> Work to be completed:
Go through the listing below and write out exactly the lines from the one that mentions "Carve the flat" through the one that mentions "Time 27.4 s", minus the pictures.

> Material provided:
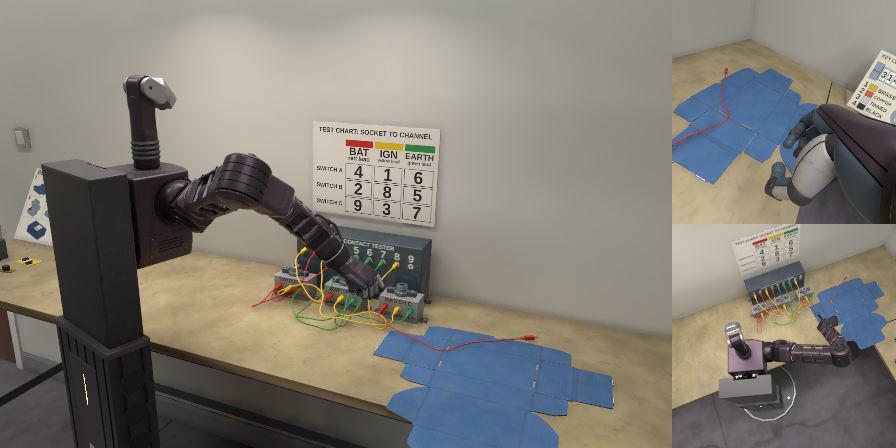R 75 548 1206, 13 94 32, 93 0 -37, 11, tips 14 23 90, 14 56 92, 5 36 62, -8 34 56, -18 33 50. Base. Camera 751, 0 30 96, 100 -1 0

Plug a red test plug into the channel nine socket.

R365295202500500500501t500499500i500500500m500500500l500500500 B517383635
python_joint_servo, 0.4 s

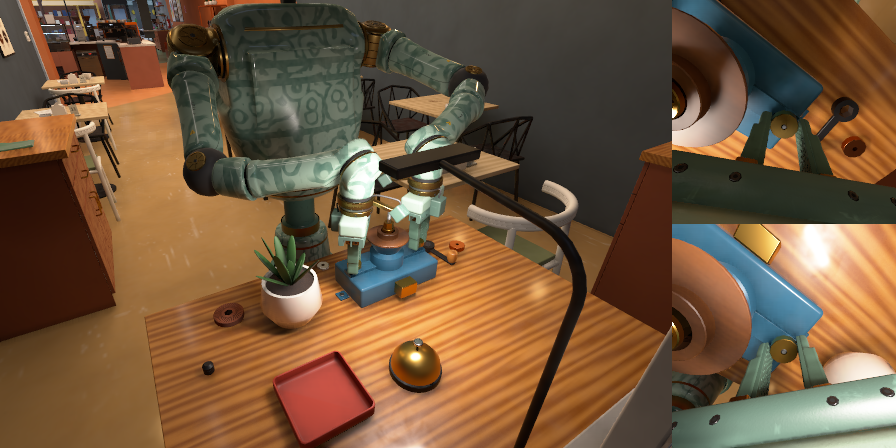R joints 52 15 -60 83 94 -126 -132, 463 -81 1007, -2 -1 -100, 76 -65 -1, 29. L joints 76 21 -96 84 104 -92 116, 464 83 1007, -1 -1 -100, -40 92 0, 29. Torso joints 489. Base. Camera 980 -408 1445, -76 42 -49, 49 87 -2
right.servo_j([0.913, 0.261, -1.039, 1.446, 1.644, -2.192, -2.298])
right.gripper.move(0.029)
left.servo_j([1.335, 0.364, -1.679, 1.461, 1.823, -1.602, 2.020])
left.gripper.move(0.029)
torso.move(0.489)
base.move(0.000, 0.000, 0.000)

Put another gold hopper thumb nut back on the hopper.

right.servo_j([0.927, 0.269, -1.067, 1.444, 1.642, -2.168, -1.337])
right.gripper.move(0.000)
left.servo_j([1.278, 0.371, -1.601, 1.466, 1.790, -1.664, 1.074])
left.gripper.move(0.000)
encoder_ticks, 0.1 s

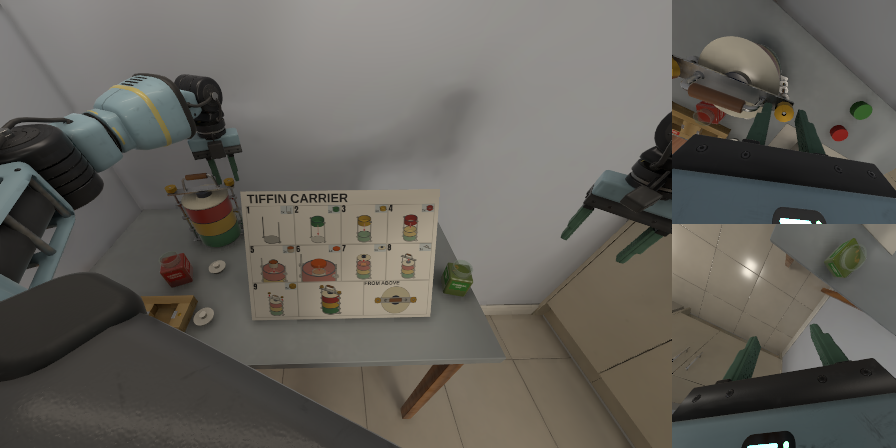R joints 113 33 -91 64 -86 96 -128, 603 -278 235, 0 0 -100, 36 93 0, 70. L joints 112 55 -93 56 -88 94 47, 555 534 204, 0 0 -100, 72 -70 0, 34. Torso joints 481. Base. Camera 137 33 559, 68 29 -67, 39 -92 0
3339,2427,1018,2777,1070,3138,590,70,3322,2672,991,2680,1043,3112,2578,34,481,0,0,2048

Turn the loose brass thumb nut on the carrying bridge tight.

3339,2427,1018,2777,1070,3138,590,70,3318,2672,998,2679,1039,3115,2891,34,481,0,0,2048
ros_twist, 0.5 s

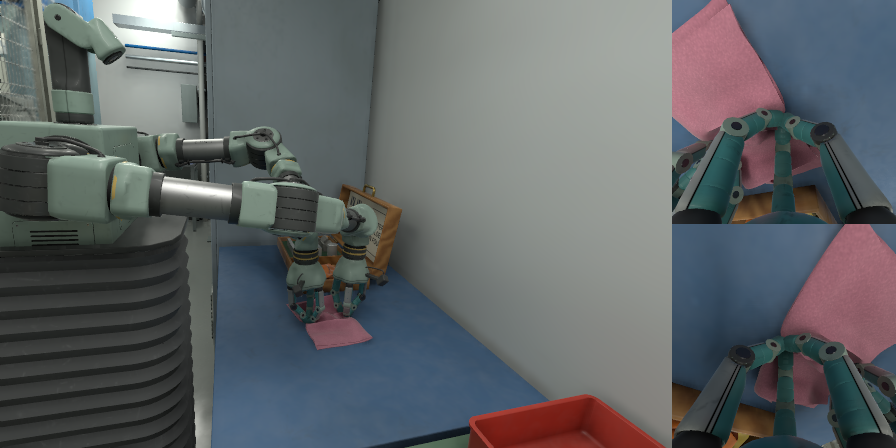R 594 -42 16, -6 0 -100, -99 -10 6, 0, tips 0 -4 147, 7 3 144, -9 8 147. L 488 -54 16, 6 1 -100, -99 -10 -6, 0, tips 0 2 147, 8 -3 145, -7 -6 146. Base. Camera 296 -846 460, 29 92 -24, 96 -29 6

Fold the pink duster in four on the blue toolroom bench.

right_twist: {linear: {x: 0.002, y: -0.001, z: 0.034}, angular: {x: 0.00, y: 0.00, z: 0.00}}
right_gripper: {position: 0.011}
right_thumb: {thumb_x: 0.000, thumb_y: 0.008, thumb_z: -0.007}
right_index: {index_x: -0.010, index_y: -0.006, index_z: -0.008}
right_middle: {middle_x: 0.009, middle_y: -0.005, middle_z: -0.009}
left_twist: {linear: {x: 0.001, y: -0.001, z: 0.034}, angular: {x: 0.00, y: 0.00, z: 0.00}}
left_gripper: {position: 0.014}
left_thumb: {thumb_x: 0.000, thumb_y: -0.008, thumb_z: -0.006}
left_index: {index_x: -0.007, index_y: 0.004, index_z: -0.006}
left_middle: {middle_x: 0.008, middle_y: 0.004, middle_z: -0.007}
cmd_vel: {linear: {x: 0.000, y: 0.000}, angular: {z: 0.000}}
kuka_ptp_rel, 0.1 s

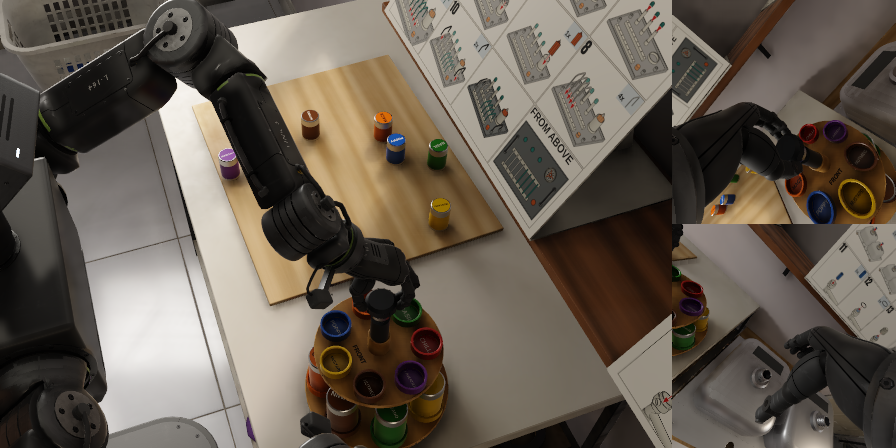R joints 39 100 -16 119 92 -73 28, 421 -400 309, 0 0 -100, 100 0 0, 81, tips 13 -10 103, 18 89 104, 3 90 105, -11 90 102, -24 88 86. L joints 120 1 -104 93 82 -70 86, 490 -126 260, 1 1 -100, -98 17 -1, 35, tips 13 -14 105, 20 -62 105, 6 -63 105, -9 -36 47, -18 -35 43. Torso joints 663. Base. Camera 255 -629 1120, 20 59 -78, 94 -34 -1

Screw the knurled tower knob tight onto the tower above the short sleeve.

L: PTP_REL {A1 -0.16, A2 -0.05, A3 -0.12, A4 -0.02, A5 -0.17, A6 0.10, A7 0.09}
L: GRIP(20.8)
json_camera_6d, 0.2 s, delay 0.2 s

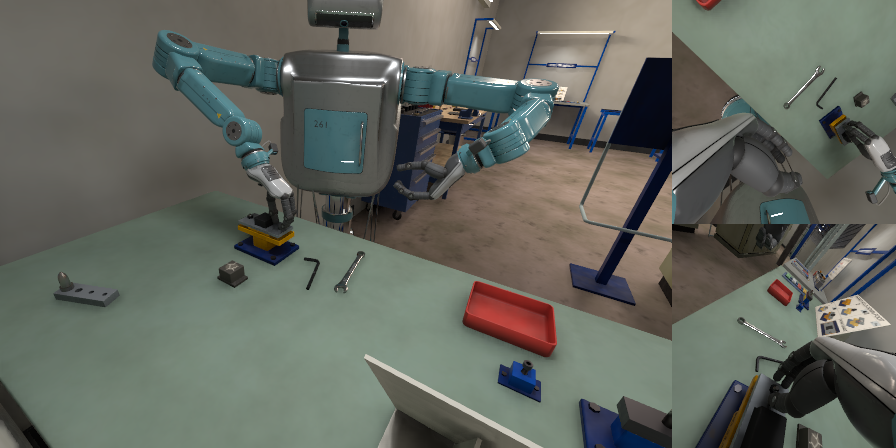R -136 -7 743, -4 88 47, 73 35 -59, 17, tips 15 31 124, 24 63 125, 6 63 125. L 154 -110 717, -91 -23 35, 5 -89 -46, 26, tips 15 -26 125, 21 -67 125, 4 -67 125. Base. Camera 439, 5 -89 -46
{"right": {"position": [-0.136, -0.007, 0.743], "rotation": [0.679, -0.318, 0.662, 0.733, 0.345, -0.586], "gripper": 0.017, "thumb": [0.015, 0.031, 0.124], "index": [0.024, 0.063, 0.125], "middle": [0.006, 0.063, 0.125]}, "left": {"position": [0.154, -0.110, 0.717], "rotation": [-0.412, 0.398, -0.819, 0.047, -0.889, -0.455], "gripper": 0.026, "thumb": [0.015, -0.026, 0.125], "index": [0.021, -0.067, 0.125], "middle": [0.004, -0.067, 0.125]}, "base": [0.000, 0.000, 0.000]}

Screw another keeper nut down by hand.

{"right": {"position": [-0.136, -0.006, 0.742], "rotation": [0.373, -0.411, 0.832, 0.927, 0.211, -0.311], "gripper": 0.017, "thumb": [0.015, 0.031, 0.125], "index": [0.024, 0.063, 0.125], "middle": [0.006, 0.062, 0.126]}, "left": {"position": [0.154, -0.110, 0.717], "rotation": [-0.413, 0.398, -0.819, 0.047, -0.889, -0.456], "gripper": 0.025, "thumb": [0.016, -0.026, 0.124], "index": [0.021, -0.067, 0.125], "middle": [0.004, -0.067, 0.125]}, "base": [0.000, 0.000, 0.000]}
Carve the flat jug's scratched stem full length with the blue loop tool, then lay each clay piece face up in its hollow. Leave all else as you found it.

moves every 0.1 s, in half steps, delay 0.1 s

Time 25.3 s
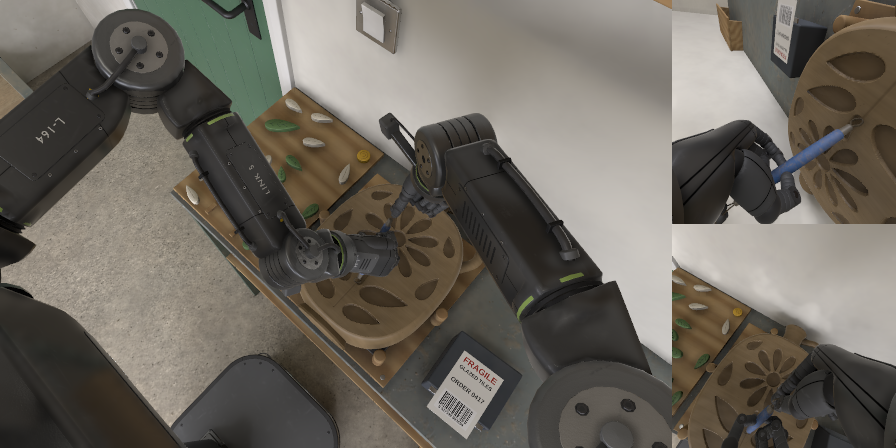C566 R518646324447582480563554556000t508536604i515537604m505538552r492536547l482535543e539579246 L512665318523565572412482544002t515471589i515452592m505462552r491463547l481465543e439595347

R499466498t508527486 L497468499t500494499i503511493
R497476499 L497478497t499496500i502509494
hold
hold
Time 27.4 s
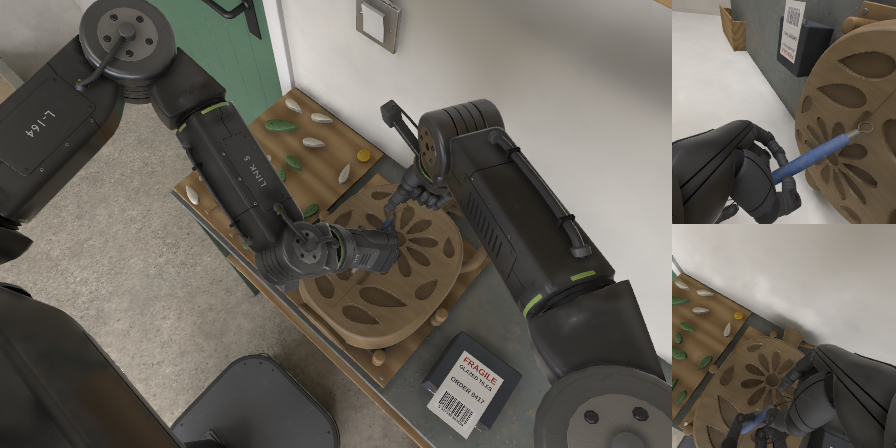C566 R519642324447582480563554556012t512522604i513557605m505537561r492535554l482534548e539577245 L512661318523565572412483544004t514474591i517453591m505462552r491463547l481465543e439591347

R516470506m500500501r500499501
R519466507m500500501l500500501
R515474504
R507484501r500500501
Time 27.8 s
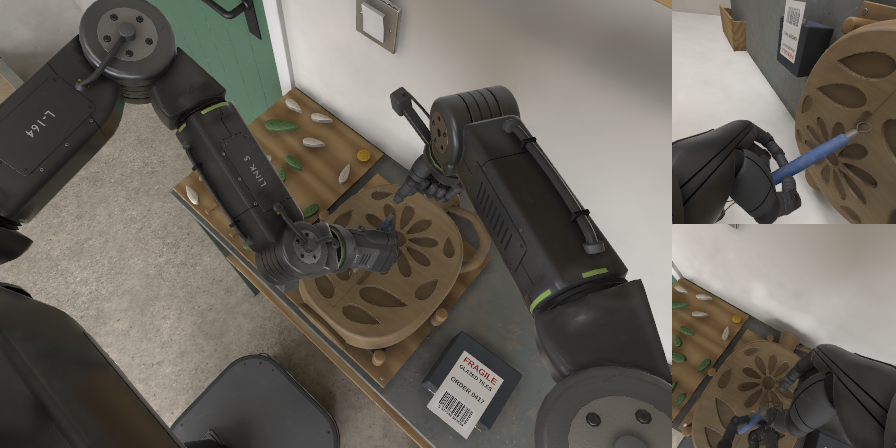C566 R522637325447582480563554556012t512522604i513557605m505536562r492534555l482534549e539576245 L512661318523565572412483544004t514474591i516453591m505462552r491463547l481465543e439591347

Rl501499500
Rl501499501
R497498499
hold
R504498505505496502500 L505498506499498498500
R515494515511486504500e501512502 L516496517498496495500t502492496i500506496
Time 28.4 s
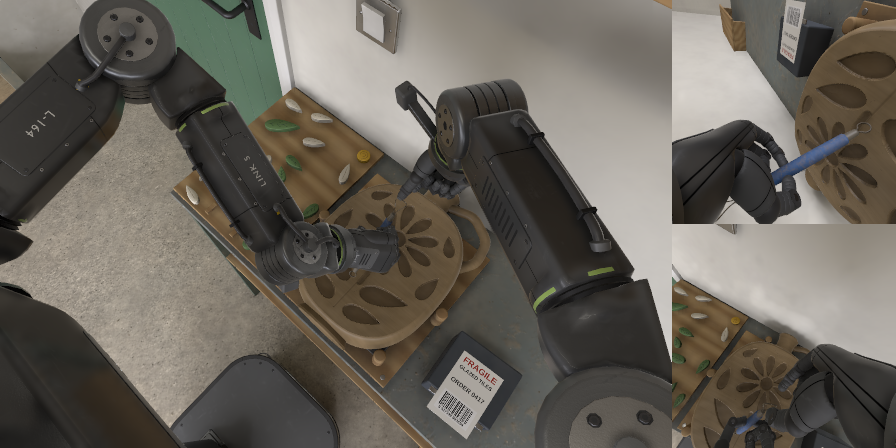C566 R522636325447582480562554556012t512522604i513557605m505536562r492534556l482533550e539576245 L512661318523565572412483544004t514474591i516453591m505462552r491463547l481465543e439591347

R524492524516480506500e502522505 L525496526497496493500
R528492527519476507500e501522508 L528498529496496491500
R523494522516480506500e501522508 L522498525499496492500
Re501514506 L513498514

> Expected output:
Carve the flat jug's scratched stem full length with the blue loop tool, then lay each clay piece face up in its hollow. Leave all else as you found it.

moves every 0.1 s, in half steps, delay 0.1 s

Time 25.3 s
C566 R518646324447582480563554556000t508536604i515537604m505538552r492536547l482535543e539579246 L512665318523565572412482544002t515471589i515452592m505462552r491463547l481465543e439595347

R499466498t508527486 L497468499t500494499i503511493
R497476499 L497478497t499496500i502509494
hold
hold
Time 27.4 s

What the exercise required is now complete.